ANTRIM, Northern Ireland, (Reuters) – The dissident republican group Real IRA claimed responsibility yesterday for killing two British soldiers in Northern Ireland, one of the worst attacks since a 1998 peace deal stemmed years of violence.
Gunmen shot the soldiers as they picked up pizzas at the gates of an army base near Antrim on Saturday night. Four people, including two pizza delivery men, were wounded.
A caller to the Sunday Tribune newspaper claimed responsibility for the shooting in the name of the South Antrim brigade of the Real IRA.
“He said he made, and the Real IRA made, no apology for targeting British soldiers while they remained what he called occupying the north of Ireland,” Suzanne Breen, a journalist at the newspaper, told Sky News.
The Real IRA, a splinter group from the Irish Republican Army, carried out the deadliest single bombing of Northern Ireland’s sectarian “Troubles” in the market town of Omagh in August 1998. Twenty-nine people were killed.
Northern Ireland’s former foes vowed the killings in Antrim would not plunge the province into a new cycle of violence.
“Their intention is to bring British soldiers back onto the streets. They want to destroy the progress of recent times and to plunge Ireland back into conflict,” said Sinn Fein President Gerry Adams, for years the face of republican opposition to British rule in Northern Ireland.
The victims were collecting the pizza at the Massereene barracks near Antrim, 15 miles (25 km) northwest of Belfast, when the gunmen pulled up in a vehicle and opened fire.
After an initial burst of gunfire, the attackers walked up and shot the victims as they lay on the ground, Irish state broadcaster RTE said.
The two soldiers who were killed were in their 20s and due to fly out for duty in Afghanistan. They were the first British soldiers to be killed in Northern Ireland for 12 years.
Police said one of the delivery men, a Polish national, was critically injured.
The 1998 Good Friday peace accord ended 30 years of conflict in Northern Ireland in which more than 3,000 people were killed. But sporadic violence, much of it crime-linked, has continued.
The IRA, which sought a united Ireland and drew support from the minority Roman Catholic community, and pro-British Protestant guerrilla groups agreed to ceasefires under the deal.
Saturday’s shooting followed a police warning last week that the threat from splinter groups from the Irish Republican Army was again high. It also came after reports, which angered nationalist politicians, that members of Britain’s Special Reconnaissance Regiment had returned to the province.
Northern Ireland First Minister Peter Robinson said IRA splinter groups and “crazies with guns in their hands” did not have public support. “Whether it’s the Real IRA or the Continuity, IRA they need to be defeated.”

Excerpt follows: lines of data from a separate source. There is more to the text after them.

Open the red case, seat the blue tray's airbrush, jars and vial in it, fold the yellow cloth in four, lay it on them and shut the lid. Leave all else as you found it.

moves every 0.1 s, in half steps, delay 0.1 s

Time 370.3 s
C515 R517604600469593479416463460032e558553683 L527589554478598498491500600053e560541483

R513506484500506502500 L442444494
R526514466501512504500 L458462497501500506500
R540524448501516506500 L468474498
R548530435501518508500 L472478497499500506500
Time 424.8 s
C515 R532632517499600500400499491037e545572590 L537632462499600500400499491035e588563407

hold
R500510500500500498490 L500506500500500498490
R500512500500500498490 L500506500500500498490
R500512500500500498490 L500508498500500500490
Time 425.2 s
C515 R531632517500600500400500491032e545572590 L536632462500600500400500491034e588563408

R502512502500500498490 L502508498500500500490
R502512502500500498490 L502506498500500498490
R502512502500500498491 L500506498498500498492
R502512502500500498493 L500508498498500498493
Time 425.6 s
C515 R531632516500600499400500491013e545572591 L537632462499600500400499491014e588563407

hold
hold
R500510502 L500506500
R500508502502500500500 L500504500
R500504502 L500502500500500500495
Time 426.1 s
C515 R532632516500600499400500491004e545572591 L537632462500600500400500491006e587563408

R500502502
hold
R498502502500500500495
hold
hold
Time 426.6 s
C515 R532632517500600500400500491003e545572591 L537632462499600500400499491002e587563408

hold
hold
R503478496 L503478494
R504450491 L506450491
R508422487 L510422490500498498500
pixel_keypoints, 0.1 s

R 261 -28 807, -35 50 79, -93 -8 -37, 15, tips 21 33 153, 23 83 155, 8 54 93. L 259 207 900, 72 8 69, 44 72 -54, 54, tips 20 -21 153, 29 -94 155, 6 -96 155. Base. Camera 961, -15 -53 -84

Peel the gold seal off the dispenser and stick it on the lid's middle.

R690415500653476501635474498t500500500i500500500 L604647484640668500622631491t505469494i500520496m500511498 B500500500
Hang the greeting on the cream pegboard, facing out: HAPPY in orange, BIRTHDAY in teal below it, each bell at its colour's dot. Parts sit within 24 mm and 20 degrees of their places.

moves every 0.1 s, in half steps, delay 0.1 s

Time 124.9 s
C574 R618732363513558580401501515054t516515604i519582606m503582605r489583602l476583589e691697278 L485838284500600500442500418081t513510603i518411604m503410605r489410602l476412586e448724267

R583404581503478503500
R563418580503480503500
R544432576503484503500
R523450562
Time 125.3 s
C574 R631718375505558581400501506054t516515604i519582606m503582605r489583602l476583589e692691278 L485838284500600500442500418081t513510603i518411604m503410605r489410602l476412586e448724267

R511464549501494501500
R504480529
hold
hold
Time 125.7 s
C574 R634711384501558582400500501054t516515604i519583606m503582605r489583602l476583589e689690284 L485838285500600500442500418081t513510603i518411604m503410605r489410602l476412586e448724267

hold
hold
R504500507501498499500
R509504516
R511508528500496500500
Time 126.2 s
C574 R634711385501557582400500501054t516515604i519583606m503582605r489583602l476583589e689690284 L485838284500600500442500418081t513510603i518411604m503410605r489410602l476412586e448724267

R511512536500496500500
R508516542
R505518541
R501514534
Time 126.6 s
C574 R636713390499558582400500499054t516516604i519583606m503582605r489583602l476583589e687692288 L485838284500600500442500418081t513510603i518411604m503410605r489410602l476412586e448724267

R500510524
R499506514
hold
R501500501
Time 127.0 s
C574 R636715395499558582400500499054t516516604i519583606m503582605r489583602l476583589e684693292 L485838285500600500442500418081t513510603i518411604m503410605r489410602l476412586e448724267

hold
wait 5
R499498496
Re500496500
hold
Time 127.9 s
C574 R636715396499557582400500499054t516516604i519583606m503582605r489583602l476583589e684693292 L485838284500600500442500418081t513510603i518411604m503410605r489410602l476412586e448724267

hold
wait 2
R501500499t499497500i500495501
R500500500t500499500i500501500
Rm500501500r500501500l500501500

The violence appeared to be a tactic to provoke a reaction from loyalist supporters of British rule, said Pete Shirlow, senior lecturer at Queen’s University Belfast School of Law.
The main threat was how those loyalists would react, he said. But there would need to be a sustained level of new violence for the peace process to risk breakdown.
“I don’t think we can go back to what we had (in the Troubles) but it creates unease, it creates uncertainty.”
Northern Ireland’s Deputy First Minister Martin McGuinness, a former IRA guerrilla commander turned peace negotiator, said elements in both the republican and loyalist camp were hostile to the peace process but they were in a minority.
“We have to move forward, keep our nerve and continue to show that politics works, because under no circumstances can we allow microgroups like this into the driving seat,” he told RTE.